Now, let’s extract a vector of genes associated to the most recurrent regulatory enhancers up-regulated in tumor samples, and perform the analysis:

# Extract regions with high recurrence (from all chromosomes)
all_enh_recur <- tumor_up_res %>% 
  filter(padj < 0.05 & log2FoldChange > 0 & Called_Korg >=8)

# Extract corresponding genes
genes_up_recur <- all_enh_recur %>%
  filter(!is.na(Gene.Name)) %>% 
  pull(Gene.Name) %>% unique()

We can check the number of genes that we have retrieved. We’ll relate this to the number of regions we start with.

paste("Number of recurrent enhancers:", length(all_enh_recur$PeakID))

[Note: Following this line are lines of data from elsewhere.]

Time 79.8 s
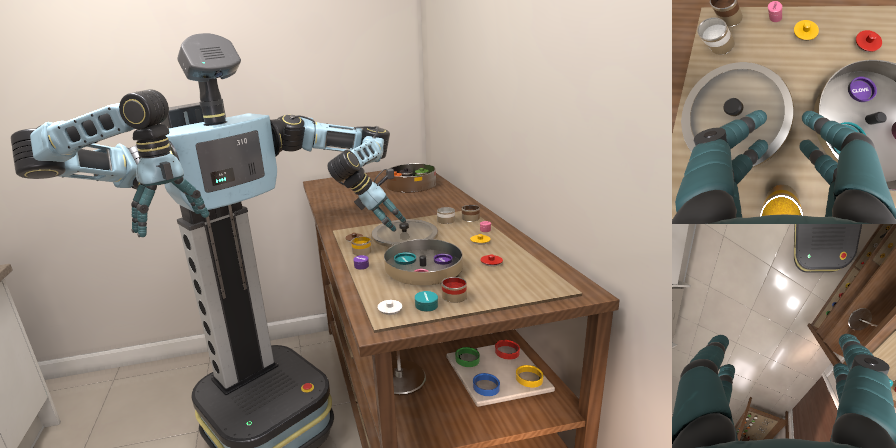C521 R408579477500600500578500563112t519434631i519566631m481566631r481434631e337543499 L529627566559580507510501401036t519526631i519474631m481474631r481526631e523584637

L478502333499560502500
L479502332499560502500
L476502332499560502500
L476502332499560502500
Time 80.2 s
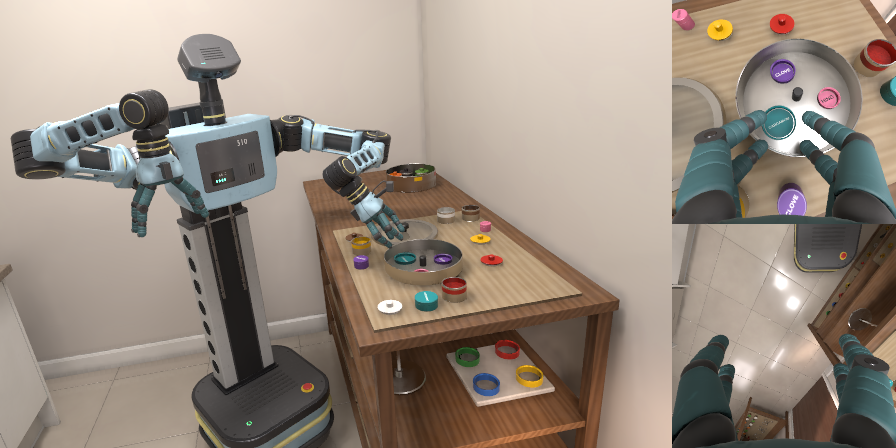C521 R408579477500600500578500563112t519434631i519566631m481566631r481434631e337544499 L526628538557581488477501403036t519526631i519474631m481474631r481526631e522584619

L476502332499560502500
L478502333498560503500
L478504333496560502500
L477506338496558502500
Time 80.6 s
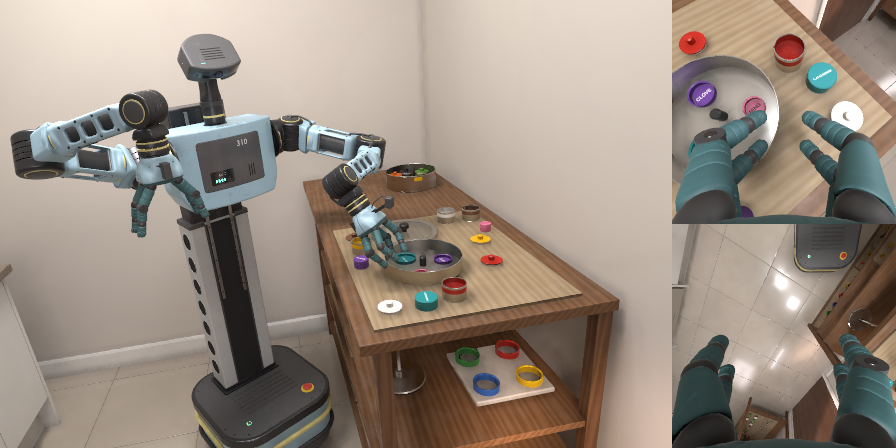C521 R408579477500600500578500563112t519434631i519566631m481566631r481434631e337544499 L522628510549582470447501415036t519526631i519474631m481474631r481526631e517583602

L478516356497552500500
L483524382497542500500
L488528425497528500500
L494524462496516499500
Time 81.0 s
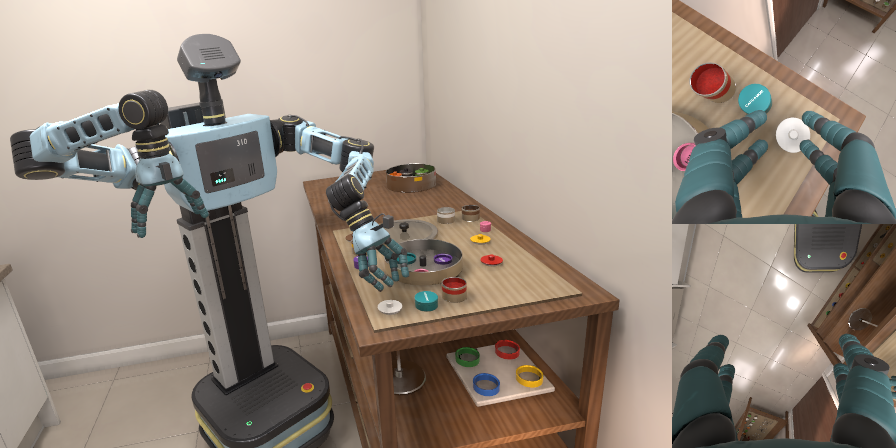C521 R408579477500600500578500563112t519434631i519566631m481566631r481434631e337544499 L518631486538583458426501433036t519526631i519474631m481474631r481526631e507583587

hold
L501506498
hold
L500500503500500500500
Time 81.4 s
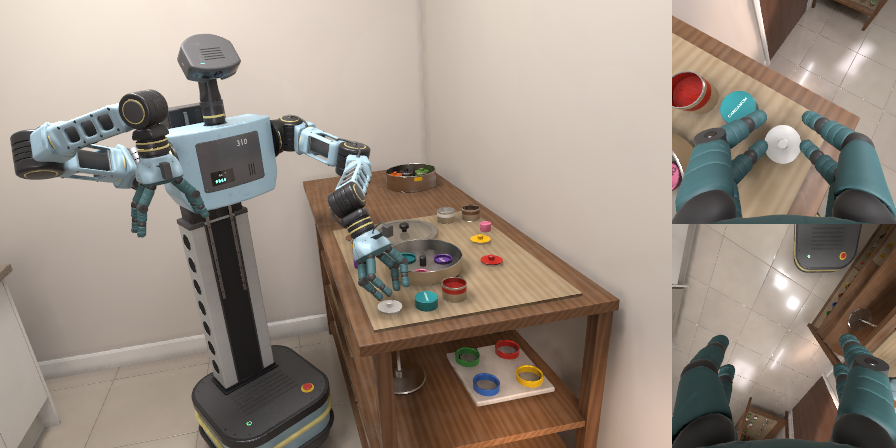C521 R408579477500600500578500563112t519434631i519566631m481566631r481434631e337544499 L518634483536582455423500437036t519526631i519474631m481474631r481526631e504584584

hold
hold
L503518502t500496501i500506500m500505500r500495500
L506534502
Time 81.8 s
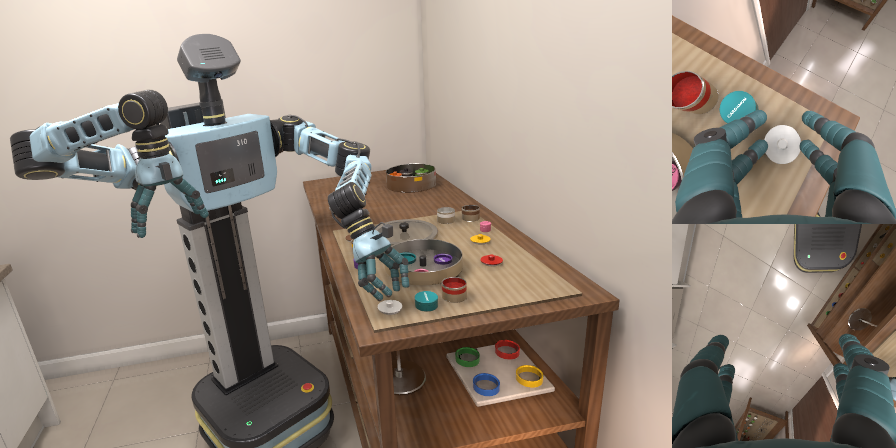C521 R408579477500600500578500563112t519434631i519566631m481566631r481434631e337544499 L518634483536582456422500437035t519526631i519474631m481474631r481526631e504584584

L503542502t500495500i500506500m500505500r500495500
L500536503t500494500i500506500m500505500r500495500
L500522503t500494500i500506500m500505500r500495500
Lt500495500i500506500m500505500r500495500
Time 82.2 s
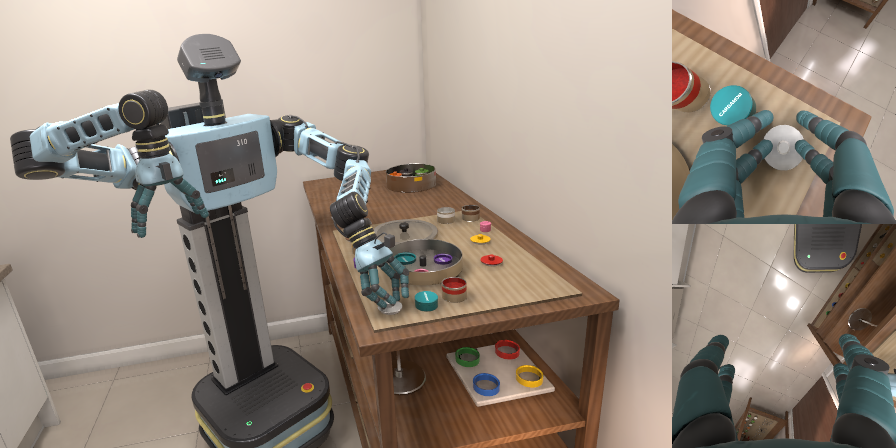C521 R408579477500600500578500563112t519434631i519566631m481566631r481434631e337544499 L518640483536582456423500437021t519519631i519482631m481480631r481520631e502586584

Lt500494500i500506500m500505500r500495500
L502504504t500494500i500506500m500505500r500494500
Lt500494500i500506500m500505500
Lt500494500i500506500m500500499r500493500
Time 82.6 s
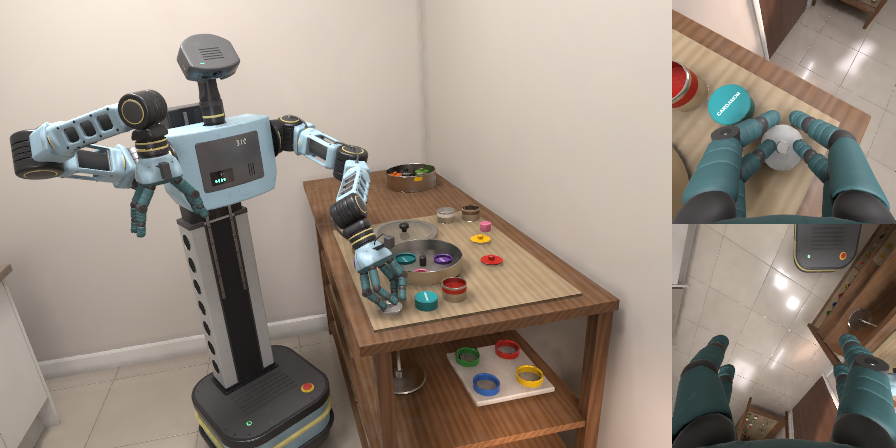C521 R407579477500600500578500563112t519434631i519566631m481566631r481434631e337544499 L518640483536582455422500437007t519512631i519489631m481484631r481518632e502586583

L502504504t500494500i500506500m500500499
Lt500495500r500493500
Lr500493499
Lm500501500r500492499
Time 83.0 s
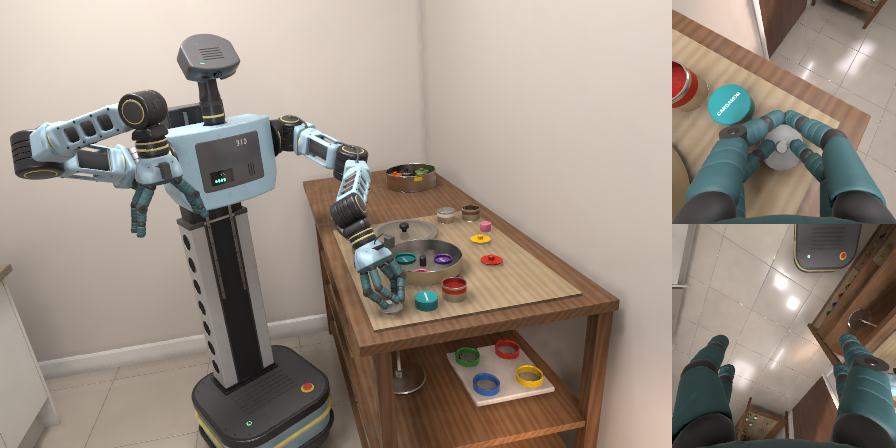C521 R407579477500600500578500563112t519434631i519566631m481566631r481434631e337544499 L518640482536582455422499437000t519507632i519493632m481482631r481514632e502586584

[1] "Number of recurrent enhancers: 687"

paste("Number of genes associated to the recurrent enhancers:", length(genes_up_recur))

[1] "Number of genes associated to the recurrent enhancers: 582"

💡 Can you make a consideration about the differences between the number of regions and the number of corresponding genes?

We can now run the function created above to obtain our enriched biological pathways.

# Load package
library(gprofiler2)

# Run custom function
gprofiler(genes = genes_up_recur, geneListName = 'genes_up_recur')

[[1]]


[[2]]

Here, interestingly, we find that the two most enriched biological pathways are “colorectal cancer” and “Hippo signalling pathway”.

From this insight we can start to generate new hypotheses, like the one tested in the study about the relevance of YAP/TAZ factors, which are indeed key downstream effectors of the Hippo signalling.

💡 GO analyses might highlight very interesting patterns and generate hypotheses, but are many times quite hard to interpret depending also on the biological system we are studying.

Take-home Messages 🏠

Congratulations! You got the end of the course and now hopefully know some crucial aspects of a ChIP-seq analysis workflow! Some of the key concepts that we have explored during the course can enable us to reach some distilled points of interest:

Design your experiments carefully with data analysis in mind!
Data needs to be carefully explored to avoid systematic errors in the analyses!
Plot and Visualize as much as possible!
Not all information is useful, remember that it all depends on the biological question!
Omics outputs are immensely rich and one experiment can be used to answer a plethora of questions!